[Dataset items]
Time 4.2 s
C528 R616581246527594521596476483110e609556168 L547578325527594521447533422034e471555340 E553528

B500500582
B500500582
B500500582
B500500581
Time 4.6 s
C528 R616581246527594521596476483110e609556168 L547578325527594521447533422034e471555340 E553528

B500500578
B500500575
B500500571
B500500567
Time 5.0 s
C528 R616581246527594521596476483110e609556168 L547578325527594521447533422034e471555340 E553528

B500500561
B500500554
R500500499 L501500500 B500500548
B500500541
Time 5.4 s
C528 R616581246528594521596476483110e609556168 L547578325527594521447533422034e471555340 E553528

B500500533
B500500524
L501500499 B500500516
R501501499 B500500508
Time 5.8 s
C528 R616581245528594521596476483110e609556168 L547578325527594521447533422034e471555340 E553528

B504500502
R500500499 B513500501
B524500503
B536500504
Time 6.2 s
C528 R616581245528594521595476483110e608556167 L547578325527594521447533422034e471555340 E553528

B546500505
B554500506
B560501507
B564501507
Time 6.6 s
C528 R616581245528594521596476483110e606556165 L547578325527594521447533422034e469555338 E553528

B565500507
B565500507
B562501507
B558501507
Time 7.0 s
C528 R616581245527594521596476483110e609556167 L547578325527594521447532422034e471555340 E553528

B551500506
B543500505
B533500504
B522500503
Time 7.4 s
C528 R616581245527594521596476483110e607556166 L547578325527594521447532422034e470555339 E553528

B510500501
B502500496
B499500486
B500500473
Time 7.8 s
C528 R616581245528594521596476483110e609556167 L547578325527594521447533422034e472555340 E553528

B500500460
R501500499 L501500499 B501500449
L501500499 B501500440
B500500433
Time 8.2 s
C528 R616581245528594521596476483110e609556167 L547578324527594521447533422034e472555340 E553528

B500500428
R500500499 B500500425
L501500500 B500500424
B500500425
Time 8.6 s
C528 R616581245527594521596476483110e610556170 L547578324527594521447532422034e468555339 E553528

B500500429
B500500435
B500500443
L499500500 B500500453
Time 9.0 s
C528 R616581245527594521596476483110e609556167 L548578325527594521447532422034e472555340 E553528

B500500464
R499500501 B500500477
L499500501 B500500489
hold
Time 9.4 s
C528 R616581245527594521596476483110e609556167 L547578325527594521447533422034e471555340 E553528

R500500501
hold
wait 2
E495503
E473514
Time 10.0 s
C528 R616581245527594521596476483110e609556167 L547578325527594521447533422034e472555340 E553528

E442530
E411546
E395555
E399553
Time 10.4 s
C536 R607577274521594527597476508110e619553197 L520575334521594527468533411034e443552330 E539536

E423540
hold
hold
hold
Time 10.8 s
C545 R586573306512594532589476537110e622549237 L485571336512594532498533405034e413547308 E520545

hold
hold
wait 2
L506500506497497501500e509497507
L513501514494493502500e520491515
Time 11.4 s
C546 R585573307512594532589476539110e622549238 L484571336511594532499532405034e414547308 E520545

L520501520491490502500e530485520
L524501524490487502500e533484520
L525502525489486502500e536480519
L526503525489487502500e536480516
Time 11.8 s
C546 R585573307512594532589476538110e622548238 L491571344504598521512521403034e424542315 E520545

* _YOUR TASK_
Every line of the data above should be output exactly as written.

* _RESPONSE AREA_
Time 4.2 s
C528 R616581246527594521596476483110e609556168 L547578325527594521447533422034e471555340 E553528

B500500582
B500500582
B500500582
B500500581
Time 4.6 s
C528 R616581246527594521596476483110e609556168 L547578325527594521447533422034e471555340 E553528

B500500578
B500500575
B500500571
B500500567
Time 5.0 s
C528 R616581246527594521596476483110e609556168 L547578325527594521447533422034e471555340 E553528

B500500561
B500500554
R500500499 L501500500 B500500548
B500500541
Time 5.4 s
C528 R616581246528594521596476483110e609556168 L547578325527594521447533422034e471555340 E553528

B500500533
B500500524
L501500499 B500500516
R501501499 B500500508
Time 5.8 s
C528 R616581245528594521596476483110e609556168 L547578325527594521447533422034e471555340 E553528

B504500502
R500500499 B513500501
B524500503
B536500504
Time 6.2 s
C528 R616581245528594521595476483110e608556167 L547578325527594521447533422034e471555340 E553528

B546500505
B554500506
B560501507
B564501507
Time 6.6 s
C528 R616581245528594521596476483110e606556165 L547578325527594521447533422034e469555338 E553528

B565500507
B565500507
B562501507
B558501507
Time 7.0 s
C528 R616581245527594521596476483110e609556167 L547578325527594521447532422034e471555340 E553528

B551500506
B543500505
B533500504
B522500503
Time 7.4 s
C528 R616581245527594521596476483110e607556166 L547578325527594521447532422034e470555339 E553528

B510500501
B502500496
B499500486
B500500473
Time 7.8 s
C528 R616581245528594521596476483110e609556167 L547578325527594521447533422034e472555340 E553528

B500500460
R501500499 L501500499 B501500449
L501500499 B501500440
B500500433
Time 8.2 s
C528 R616581245528594521596476483110e609556167 L547578324527594521447533422034e472555340 E553528

B500500428
R500500499 B500500425
L501500500 B500500424
B500500425
Time 8.6 s
C528 R616581245527594521596476483110e610556170 L547578324527594521447532422034e468555339 E553528

B500500429
B500500435
B500500443
L499500500 B500500453
Time 9.0 s
C528 R616581245527594521596476483110e609556167 L548578325527594521447532422034e472555340 E553528

B500500464
R499500501 B500500477
L499500501 B500500489
hold
Time 9.4 s
C528 R616581245527594521596476483110e609556167 L547578325527594521447533422034e471555340 E553528

R500500501
hold
wait 2
E495503
E473514
Time 10.0 s
C528 R616581245527594521596476483110e609556167 L547578325527594521447533422034e472555340 E553528

E442530
E411546
E395555
E399553
Time 10.4 s
C536 R607577274521594527597476508110e619553197 L520575334521594527468533411034e443552330 E539536

E423540
hold
hold
hold
Time 10.8 s
C545 R586573306512594532589476537110e622549237 L485571336512594532498533405034e413547308 E520545

hold
hold
wait 2
L506500506497497501500e509497507
L513501514494493502500e520491515
Time 11.4 s
C546 R585573307512594532589476539110e622549238 L484571336511594532499532405034e414547308 E520545

L520501520491490502500e530485520
L524501524490487502500e533484520
L525502525489486502500e536480519
L526503525489487502500e536480516
Time 11.8 s
C546 R585573307512594532589476538110e622548238 L491571344504598521512521403034e424542315 E520545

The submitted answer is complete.